Contamination-symptoms are so awful, especially those involving 'spreading contamination'. I have a slightly different contamination-OCD concern so i'll let you know how I would feel in that situation, which wouldn't trigger my OCD:

a. I would not be worried that there was hepatitis on the plaster: the chances are that the student does not have hepatitis- s/he is a child and much less likely to have the infection.

b. In the unlikely event that the pupil did have hepatitis then I would not be worried about the plaster because you cannot catch Hepatitis from a scrunched up plaster in a bin- you would have to eat the plaster or deliberately rub fresh blood into a cut to become unwell with it. 

c.
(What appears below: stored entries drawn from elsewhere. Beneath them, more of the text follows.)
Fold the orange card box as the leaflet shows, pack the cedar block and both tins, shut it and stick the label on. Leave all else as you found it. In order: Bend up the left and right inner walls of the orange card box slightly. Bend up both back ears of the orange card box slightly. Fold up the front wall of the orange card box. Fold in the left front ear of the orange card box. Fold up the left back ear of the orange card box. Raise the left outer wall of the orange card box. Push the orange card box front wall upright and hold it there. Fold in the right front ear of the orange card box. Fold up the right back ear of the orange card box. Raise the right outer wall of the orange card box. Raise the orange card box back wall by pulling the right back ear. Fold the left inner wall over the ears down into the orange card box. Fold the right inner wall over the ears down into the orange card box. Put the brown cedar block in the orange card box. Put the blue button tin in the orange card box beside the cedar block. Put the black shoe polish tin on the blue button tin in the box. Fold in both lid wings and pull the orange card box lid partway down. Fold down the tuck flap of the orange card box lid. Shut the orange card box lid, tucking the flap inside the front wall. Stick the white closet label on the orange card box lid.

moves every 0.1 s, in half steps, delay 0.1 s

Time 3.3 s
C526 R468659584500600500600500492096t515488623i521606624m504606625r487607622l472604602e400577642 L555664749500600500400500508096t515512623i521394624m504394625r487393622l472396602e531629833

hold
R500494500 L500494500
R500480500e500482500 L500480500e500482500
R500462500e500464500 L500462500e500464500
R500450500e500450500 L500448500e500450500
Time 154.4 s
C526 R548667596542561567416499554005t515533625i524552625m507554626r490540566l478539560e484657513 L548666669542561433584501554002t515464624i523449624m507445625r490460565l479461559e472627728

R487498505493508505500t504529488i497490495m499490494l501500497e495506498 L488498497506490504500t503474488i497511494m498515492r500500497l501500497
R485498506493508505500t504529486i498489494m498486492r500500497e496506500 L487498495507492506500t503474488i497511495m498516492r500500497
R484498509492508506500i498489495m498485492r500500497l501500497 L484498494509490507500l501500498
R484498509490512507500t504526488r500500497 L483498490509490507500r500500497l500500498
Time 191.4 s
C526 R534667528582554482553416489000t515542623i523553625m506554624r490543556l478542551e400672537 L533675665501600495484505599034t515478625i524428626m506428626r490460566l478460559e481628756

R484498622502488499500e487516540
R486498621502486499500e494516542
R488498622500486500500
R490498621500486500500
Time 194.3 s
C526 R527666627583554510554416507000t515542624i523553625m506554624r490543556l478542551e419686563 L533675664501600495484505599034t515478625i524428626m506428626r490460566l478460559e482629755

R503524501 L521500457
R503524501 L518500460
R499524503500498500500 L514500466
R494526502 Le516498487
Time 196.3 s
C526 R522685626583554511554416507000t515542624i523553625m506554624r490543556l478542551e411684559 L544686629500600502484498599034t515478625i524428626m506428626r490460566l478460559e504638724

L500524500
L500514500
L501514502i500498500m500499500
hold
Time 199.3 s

I would not be worried about the bin because the Hepatitis would not spread through remote contact like that- you need quite direct contact to contract the disease.

So I would think: 

1. The plaster is quite safe- it's old, dried up and doesn't pose a risk.

2. The bin is safe- there is no risk of Hepatitis if you move the bin. (well actually I'd have my own contamination worries about the bin and you'd probably not have those!)

3. Your shoes are safe- there's no hepatitis on them.

4. All the door handles and everything else are safe too.